现在的王尔德明显看上去更憔悴。眼睛里布满红血丝,眼下有明显的黑眼圈。
他时常被钟塔传唤,应对各式各样的人物,每天都要画许多幅画。以至于现在做曾经最爱的画画都觉得烦躁。因为用笔过度,他患上了腱鞘炎,需要随时带着护腕。
相比之下,画像无所事事,养尊处优,提前进入退休生活好几十年。王尔德这一年里消瘦了不少,画像却把自己养得白白胖胖。
前一阵子,一只猫闯进了庄园,画像喜欢就留了下来,不过现在那只猫似乎不见了踪影。
“够了!”王尔德放硬态度,声音冷冽。那是他的画像,他的异能体,他才是这个庄园的主人。
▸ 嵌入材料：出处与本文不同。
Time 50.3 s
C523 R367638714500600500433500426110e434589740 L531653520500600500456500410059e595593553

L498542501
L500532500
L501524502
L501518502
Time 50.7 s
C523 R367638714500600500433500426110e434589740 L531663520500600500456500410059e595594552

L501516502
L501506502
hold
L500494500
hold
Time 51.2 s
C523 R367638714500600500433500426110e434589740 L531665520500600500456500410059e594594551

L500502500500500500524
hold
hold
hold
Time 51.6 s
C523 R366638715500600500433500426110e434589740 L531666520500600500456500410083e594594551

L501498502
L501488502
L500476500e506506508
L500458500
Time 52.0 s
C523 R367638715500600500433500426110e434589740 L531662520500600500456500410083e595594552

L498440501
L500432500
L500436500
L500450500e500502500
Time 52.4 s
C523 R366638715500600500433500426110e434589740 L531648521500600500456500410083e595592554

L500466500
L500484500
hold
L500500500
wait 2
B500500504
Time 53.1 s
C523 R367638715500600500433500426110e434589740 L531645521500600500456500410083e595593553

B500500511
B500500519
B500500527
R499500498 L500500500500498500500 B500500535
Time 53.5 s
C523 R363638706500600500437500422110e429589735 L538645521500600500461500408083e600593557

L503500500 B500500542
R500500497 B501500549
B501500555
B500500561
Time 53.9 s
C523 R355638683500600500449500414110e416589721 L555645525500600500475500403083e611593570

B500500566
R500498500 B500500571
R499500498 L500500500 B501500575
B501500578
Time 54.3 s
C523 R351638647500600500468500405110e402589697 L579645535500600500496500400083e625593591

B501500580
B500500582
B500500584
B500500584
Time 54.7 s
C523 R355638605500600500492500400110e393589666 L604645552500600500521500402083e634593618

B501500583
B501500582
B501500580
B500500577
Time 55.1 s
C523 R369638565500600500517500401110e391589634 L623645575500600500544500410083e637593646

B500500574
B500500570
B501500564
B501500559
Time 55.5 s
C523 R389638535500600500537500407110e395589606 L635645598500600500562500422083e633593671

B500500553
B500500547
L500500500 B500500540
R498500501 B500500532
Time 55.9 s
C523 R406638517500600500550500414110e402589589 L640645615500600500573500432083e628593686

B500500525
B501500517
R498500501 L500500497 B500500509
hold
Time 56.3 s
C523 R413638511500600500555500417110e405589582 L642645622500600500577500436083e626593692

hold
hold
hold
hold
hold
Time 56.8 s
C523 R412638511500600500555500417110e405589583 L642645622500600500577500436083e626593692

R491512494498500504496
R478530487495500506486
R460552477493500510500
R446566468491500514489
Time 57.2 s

在画像的抵抗下,他把庄园内所有与画像品味相关的东西全部取下。
头骨、黑色装饰、阴森的画作、古怪的雕塑,全部锁进了庄园最偏僻的房间。
画像不满地抱着胳膊,狠狠跺脚。他们明明就是一样的。他喜欢王尔德,也爱屋及乌,喜欢王尔德所喜欢的一切。
但有时,他觉得王尔德并没有像他喜欢对方那样喜欢自己。原本在画框内时,他每天最开心的事就是和王尔德聊天,听他讲外面发生的事。因为异能链接,他能感受到王尔德的一部分情感。当对方感到强烈喜悦时,他也会跟着欣喜若狂。
但现在出来后,他成了独立的个体,情感链接变得薄弱。他开始更多地感受自己的情绪。
画像因不满,故意戳王尔德的痛点。
“你等着对方回来,谁知道他现在过得怎样?”
画像冷笑,声音尖锐,“听说军队里很乱,他在外面说不定已经和好几个女人上过床,甚至有了孩子。像跟你这种人在一起,不过是随便玩玩,消遣时间。等他懂事理,就知道传宗接代的重要性。华国那边最讲究子嗣和传承,两个男人在一起根本没有未来可言”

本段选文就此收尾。